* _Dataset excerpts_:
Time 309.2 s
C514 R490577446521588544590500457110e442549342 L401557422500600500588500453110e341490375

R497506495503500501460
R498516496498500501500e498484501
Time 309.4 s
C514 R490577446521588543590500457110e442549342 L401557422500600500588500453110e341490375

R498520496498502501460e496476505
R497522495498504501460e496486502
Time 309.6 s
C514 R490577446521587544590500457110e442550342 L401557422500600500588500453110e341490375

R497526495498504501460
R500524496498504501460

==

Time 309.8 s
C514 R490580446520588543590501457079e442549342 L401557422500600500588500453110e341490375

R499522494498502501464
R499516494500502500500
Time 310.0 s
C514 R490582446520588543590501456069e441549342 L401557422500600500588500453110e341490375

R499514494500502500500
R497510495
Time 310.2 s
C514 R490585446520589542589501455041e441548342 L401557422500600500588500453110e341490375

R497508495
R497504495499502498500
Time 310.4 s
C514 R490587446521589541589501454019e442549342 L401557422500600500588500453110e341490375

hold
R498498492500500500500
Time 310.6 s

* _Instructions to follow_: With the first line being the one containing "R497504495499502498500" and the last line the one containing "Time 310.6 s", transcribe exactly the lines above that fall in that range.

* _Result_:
R497504495499502498500
Time 310.4 s
C514 R490587446521589541589501454019e442549342 L401557422500600500588500453110e341490375

hold
R498498492500500500500
Time 310.6 s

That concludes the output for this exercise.